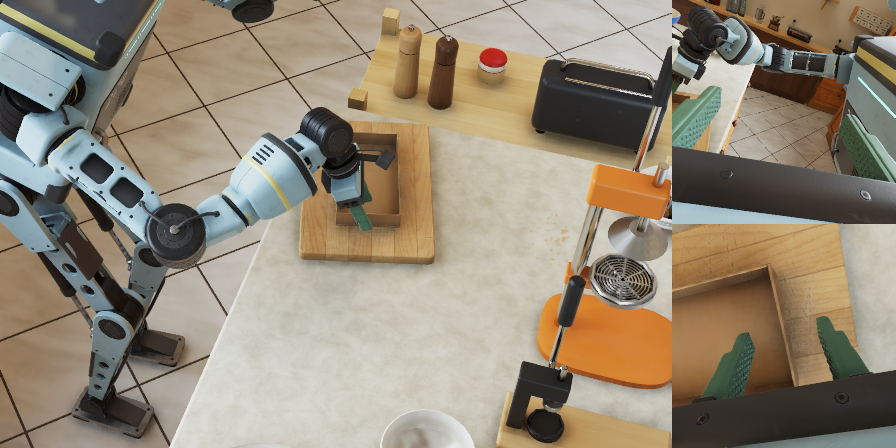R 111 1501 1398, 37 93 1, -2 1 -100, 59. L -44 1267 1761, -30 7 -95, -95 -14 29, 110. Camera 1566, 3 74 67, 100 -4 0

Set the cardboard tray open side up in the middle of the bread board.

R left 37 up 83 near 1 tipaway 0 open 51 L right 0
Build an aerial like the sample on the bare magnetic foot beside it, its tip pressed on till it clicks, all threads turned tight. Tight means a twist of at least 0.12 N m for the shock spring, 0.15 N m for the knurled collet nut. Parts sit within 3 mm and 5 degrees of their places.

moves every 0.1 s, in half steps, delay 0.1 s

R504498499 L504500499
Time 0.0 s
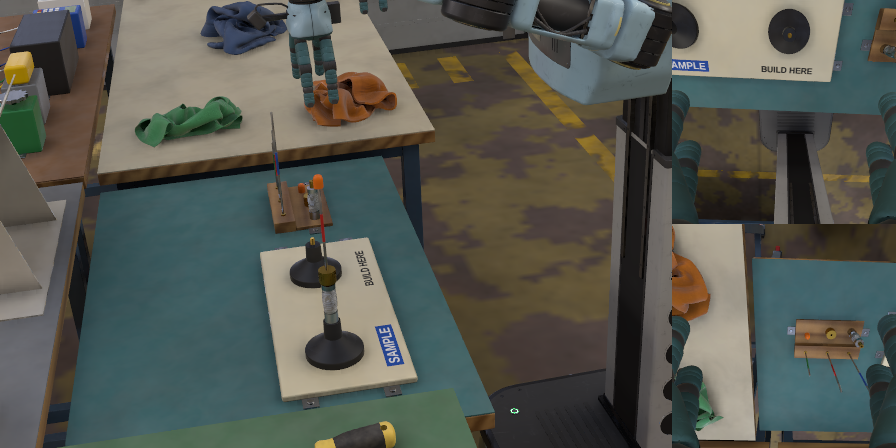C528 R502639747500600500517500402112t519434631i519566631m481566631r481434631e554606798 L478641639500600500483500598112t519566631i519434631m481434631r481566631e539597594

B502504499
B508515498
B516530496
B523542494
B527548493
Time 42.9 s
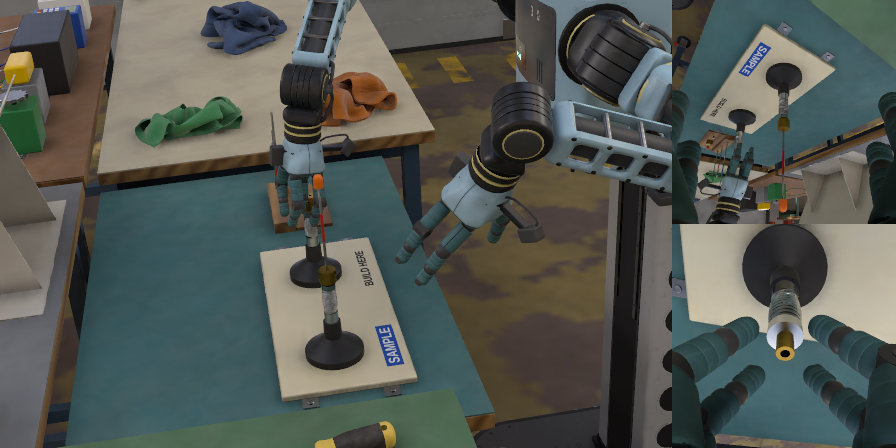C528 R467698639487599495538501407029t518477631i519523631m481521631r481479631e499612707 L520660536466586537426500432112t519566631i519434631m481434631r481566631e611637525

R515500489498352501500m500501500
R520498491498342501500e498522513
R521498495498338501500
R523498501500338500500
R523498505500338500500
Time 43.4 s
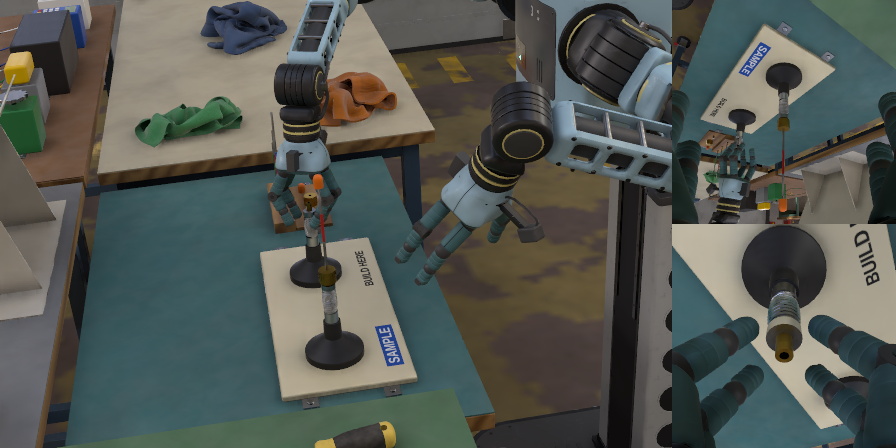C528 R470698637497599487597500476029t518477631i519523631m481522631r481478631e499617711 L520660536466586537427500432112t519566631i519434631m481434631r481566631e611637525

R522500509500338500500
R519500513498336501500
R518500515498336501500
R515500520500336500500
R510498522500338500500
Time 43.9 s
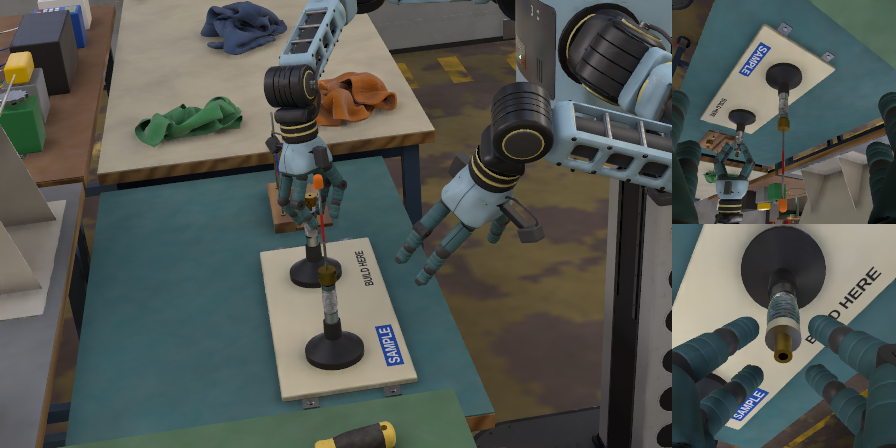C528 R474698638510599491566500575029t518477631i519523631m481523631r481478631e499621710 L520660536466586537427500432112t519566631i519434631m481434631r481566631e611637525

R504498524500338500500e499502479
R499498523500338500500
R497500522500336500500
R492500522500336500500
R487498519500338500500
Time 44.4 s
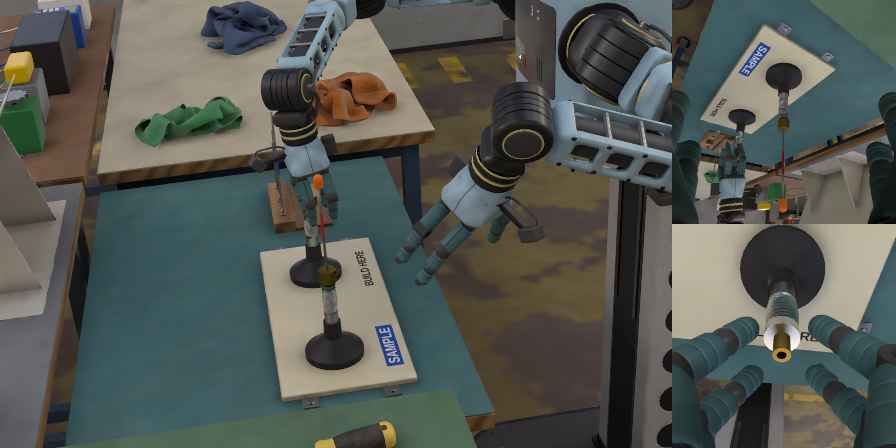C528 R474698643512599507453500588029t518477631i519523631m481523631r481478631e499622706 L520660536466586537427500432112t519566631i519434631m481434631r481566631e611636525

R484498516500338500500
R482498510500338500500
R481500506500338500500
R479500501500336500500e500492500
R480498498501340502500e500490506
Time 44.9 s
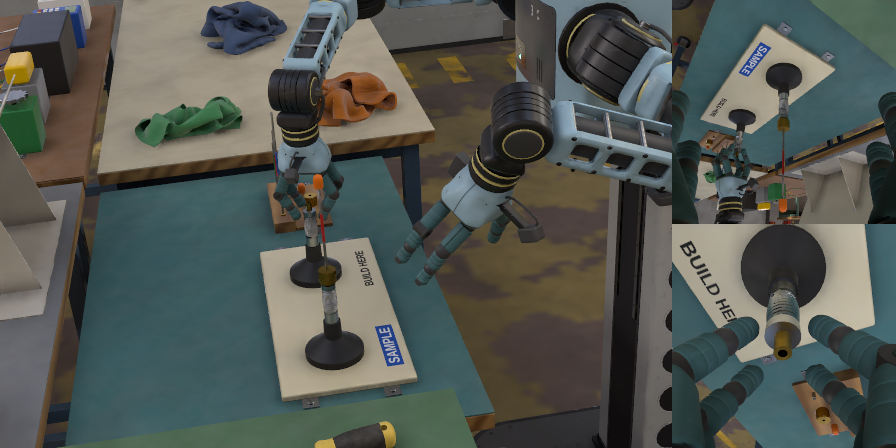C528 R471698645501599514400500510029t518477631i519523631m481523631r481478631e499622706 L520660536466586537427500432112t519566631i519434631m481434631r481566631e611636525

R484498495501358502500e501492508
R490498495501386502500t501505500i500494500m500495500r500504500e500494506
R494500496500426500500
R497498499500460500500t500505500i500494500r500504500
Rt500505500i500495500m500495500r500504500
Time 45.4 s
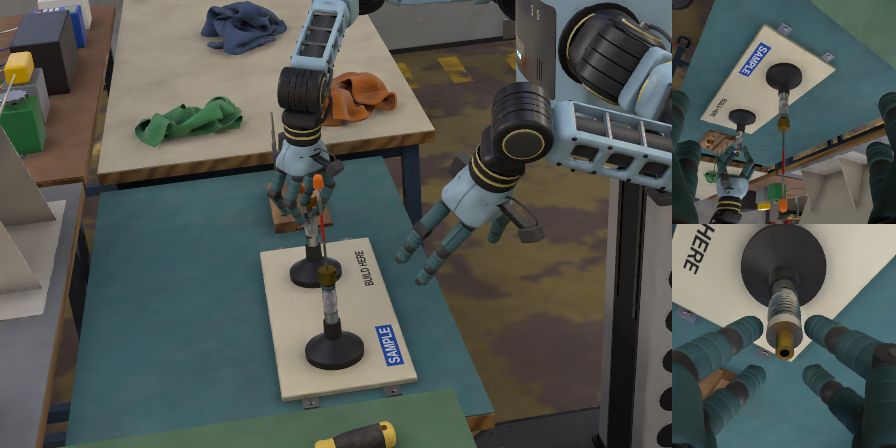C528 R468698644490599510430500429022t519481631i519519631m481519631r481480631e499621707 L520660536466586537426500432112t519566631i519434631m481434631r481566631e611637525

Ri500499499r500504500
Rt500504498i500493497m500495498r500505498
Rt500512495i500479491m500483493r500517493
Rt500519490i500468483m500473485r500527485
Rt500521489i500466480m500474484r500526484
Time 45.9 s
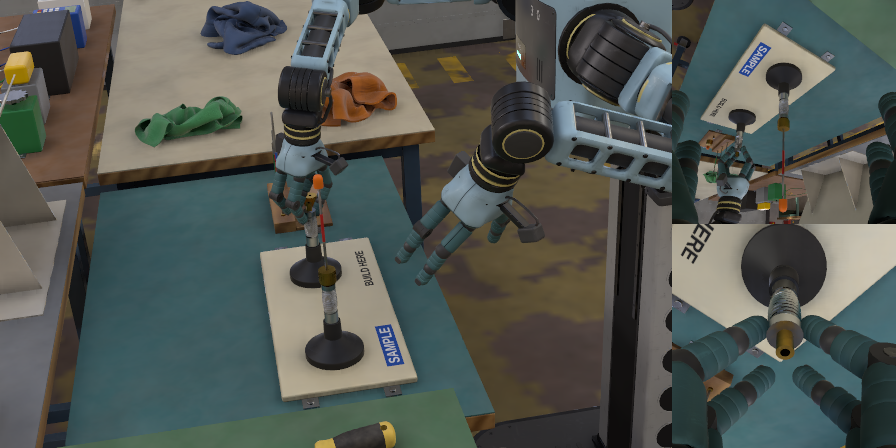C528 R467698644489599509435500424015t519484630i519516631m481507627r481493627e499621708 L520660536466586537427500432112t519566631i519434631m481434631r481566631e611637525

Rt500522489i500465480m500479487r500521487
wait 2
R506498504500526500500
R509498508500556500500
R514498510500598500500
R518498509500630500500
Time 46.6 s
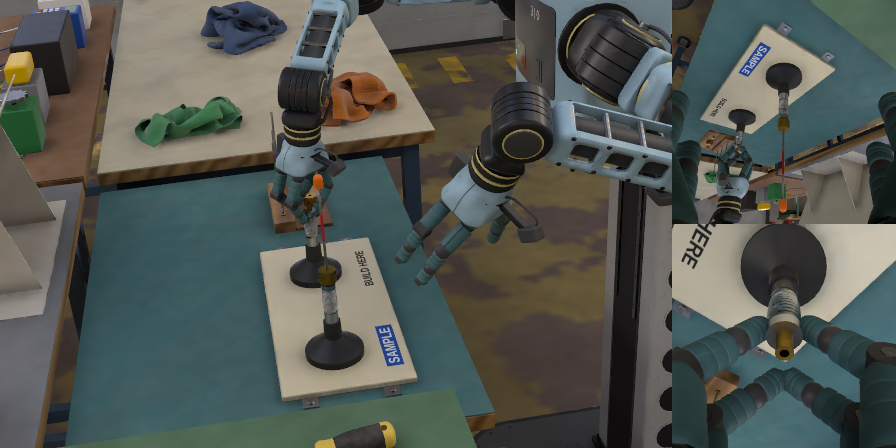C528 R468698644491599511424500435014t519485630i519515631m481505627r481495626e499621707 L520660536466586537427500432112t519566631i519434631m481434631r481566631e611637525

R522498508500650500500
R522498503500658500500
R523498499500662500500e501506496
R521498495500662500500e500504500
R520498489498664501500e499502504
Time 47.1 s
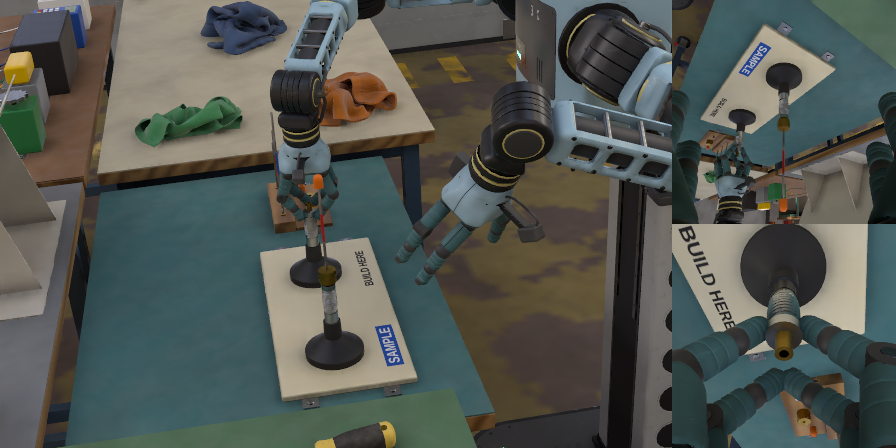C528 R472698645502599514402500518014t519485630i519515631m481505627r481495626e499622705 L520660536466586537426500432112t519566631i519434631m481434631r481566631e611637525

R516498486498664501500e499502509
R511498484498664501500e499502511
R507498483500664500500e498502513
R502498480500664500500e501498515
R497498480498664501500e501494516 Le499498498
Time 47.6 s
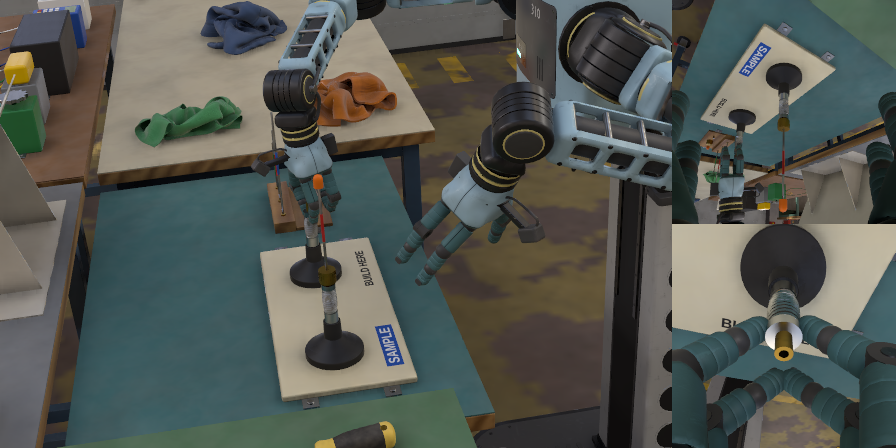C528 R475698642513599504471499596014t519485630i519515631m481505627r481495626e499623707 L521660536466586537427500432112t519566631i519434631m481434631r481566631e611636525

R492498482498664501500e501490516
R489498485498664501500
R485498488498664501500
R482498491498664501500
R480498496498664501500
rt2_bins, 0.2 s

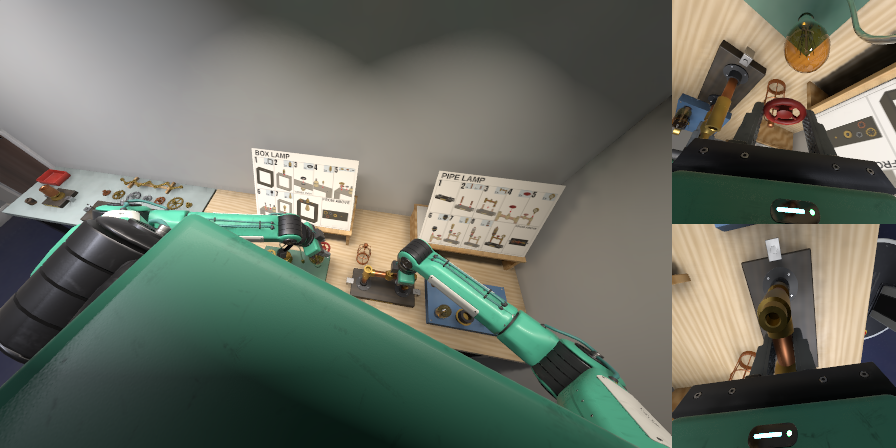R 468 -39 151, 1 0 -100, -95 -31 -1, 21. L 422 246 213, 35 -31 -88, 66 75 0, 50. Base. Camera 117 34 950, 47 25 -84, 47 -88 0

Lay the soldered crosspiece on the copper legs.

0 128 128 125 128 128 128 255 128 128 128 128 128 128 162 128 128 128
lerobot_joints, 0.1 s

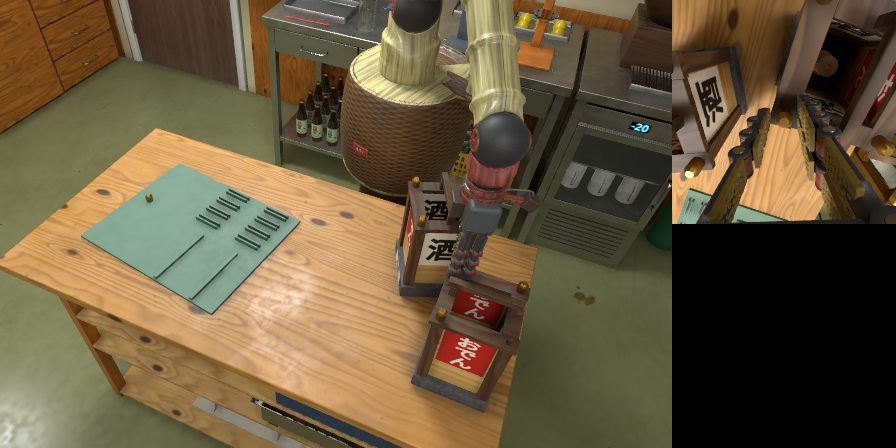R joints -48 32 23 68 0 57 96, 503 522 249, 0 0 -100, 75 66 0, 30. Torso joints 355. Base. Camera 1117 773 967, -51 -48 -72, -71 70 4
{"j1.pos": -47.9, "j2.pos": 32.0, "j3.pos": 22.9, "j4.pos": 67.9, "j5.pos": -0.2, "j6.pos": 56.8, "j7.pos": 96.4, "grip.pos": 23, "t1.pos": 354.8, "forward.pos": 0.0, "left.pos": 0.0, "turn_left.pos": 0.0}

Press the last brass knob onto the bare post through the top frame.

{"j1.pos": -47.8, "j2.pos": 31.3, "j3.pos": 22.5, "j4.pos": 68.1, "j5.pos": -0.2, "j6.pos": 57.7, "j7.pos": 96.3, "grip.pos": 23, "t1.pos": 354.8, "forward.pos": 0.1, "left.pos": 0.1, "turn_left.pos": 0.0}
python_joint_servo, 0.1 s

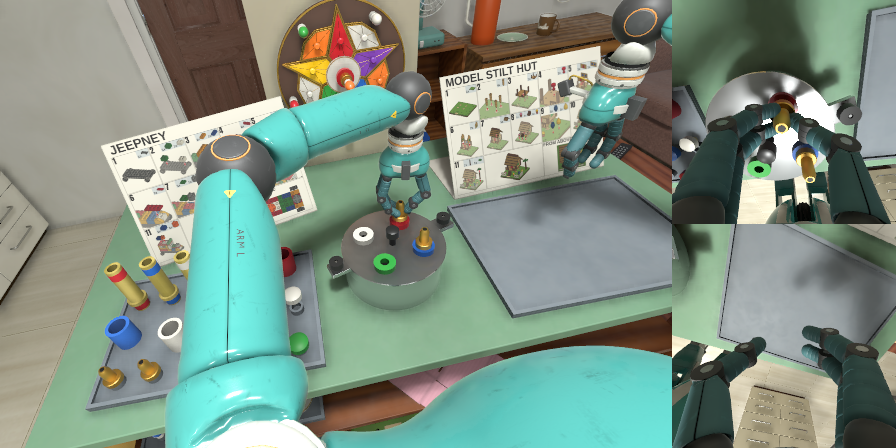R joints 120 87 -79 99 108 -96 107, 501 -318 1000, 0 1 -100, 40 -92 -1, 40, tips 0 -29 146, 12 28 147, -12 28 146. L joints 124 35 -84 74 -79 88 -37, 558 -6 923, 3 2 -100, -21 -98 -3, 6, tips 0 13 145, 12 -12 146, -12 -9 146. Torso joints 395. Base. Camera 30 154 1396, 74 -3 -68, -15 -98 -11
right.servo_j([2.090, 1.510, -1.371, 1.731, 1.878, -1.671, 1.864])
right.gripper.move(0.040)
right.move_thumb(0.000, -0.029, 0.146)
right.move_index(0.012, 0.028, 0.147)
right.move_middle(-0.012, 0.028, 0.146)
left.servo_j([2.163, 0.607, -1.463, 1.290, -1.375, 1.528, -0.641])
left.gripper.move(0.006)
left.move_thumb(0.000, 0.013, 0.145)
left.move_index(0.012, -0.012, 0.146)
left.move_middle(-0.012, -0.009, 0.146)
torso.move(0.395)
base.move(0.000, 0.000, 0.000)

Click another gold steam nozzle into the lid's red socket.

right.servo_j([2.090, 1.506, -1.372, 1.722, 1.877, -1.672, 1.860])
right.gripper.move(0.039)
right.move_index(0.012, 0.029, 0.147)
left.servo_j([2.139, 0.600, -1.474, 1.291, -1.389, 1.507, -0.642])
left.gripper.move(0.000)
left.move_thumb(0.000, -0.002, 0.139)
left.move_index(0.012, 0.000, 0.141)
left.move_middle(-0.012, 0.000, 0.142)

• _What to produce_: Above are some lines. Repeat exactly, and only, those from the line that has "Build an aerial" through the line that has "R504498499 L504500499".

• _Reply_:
Build an aerial like the sample on the bare magnetic foot beside it, its tip pressed on till it clicks, all threads turned tight. Tight means a twist of at least 0.12 N m for the shock spring, 0.15 N m for the knurled collet nut. Parts sit within 3 mm and 5 degrees of their places.

moves every 0.1 s, in half steps, delay 0.1 s

R504498499 L504500499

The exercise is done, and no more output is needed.